Glenn Greenwald also weighed in on the reasons for the scorn for the protest:
It’s unsurprising that establishment media outlets have been condescending, dismissive and scornful of the ongoing protests on Wall Street. Any entity that declares itself an adversary of prevailing institutional power is going to be viewed with hostility by establishment-serving institutions and their loyalists. That’s just the nature of protests that take place outside approved channels, an inevitable by-product of disruptive dissent: those who are most vested in safeguarding and legitimizing establishment prerogatives (which, by definition, includes establishment media outlets) are going to be hostile to those challenges. As the virtually universal disdain in these same circles for WikiLeaks (and, before that, for the Iraq War protests) demonstrated: the more effectively adversarial it is, the more establishment hostility it’s going to provoke.
Nor is it surprising that much of the most vocal criticisms of the Wall Street protests has come from some self-identified progressives, who one might think would be instinctively sympathetic to the substantive message of the protesters. In an excellent analysis entitled “Why Establishment Media & the Power Elite Loathe Occupy Wall Street,” Kevin Gosztola chronicles how many of the most scornful criticisms have come from Democratic partisans who — like the politicians to whom they devote their fealty — feign populist opposition to Wall Street for political gain.
One of the chief complaints, besides the “leaderless” and lack of a list of specific demands, that has been heard coming from the left is attire, as Kevin Gosztola noted in his FDL article:
Liberals have shown scorn, too, suggesting the occupation is not a “Main Street production” or that the protesters aren’t dressed properly and should wear suits cause the civil rights movement would not have won if they hadn’t worn decent clothing.
Even the liberal Mother Jones was critical:
Liberals have shown scorn, too, suggesting the occupation is not a “Main Street production” or that the protesters aren’t dressed properly and should wear suits cause the civil rights movement would not have won if they hadn’t worn decent clothing.

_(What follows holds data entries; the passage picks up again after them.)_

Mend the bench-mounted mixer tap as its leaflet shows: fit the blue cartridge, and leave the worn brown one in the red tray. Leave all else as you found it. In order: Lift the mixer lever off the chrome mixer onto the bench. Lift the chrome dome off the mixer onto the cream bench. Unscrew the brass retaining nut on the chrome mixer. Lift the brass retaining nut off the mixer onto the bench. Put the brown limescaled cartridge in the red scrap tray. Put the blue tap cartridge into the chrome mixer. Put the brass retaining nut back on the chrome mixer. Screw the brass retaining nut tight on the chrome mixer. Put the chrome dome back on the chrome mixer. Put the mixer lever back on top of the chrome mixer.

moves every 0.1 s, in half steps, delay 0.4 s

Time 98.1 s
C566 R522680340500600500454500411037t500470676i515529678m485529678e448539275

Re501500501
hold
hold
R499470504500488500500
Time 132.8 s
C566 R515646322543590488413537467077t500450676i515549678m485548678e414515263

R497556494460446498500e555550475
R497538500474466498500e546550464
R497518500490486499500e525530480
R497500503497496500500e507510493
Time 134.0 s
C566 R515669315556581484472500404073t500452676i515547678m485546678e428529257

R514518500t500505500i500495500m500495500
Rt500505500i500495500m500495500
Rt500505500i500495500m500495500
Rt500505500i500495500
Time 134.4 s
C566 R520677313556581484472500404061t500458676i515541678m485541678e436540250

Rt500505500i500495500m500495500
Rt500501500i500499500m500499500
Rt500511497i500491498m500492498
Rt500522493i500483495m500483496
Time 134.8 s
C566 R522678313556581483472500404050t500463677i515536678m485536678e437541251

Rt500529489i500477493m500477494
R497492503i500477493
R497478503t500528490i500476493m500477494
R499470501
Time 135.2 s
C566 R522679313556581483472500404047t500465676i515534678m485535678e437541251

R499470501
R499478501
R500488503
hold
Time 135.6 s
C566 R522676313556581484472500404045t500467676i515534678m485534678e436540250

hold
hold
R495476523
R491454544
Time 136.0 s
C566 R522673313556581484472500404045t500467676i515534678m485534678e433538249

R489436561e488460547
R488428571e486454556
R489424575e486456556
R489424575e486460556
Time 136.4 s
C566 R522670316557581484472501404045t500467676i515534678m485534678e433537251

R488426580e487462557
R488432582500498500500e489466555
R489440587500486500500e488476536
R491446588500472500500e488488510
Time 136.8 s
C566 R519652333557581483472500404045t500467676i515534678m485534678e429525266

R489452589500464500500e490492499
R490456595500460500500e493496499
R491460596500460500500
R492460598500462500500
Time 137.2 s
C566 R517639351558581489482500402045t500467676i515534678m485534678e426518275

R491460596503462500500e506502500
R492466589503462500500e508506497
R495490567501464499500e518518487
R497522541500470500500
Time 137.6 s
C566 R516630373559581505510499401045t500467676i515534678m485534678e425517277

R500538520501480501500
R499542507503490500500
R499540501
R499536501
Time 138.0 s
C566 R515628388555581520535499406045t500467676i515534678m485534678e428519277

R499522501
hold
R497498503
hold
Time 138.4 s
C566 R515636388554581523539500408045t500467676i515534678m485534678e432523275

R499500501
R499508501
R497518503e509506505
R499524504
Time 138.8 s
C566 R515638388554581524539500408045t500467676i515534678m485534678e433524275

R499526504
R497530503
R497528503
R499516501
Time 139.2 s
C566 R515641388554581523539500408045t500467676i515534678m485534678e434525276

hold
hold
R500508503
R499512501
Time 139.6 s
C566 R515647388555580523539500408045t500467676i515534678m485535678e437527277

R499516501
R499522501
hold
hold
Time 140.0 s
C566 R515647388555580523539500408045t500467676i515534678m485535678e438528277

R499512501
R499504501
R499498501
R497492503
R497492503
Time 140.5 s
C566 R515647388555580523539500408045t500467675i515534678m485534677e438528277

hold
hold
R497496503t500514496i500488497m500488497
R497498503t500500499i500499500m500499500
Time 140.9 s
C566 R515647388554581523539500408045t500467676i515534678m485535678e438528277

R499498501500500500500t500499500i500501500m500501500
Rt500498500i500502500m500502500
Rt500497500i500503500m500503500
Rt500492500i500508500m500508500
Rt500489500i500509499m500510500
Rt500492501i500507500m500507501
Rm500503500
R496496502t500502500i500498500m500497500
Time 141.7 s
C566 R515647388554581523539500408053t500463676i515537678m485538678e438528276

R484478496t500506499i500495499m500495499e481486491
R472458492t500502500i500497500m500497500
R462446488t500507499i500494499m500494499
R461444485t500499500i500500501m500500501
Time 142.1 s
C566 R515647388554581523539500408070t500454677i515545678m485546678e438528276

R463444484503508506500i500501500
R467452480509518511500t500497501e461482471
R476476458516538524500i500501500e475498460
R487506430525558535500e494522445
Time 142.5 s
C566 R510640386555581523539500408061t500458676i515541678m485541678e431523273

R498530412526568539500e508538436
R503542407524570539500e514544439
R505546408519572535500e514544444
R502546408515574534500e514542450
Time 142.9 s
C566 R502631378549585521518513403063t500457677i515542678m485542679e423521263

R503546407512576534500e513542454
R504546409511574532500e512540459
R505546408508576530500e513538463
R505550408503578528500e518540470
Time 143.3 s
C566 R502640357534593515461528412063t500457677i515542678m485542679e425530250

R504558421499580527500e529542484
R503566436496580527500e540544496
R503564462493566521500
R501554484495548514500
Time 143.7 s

Both articles, Greenwald’s and Gosztola’s, need to be read in full to understand not just the reasons that the media is ignoring this movement but why and how Occupy Wall St. happened and continues.
Occupy Wall St. Is now spreading across the country:
‘Occupy Wall Street’ protest slowly spreads across the United States
The protest spread to other cities over the weekend.
A small group of “Occupy Los Angeles” demonstrators marched through the streets of downtown Los Angeles on Saturday to show their support for the protesters in New York City.
“Corporate interests seem to be controlling both parties,” one protester told LAActivist.com. “The ‘little man,’ the ‘American every man,’ just isn’t getting their voice heard. When you need $35,000 to donate to a campaign to get your voice heard, to have a meeting, that’s not democracy.”
“Occupy Los Angeles” protesters plan to begin a demonstration at City Hall on October 1. The “Occupy Los Angeles” Facebook page had nearly 2,000 likes as of Tuesday afternoon.
Another demonstration popped up in Chicago over the weekend. Around 20 “Occupy Chicago” protesters gathered at Willis Tower, formerly known as the Sears Tower, on Friday and then marched to the Federal Reserve Bank. Some protesters have remained camped out in front of the Federal Reserve Bank of Chicago, and the organizers said the “occupation” had grown from 4 people to about 50.
Other “occupation” protests are being planned for Detroit, Denver, Cleveland, Boston, Phoenix, Seattle, Kansas City, Philadelphia, and Washington D.C. The site occupytogether.org has been set up in hopes of coordinating the protests.
I have a message for the the so-called “Left”:
Get off your butts and get behind this movement because unless you are part of the 1%, they are YOU.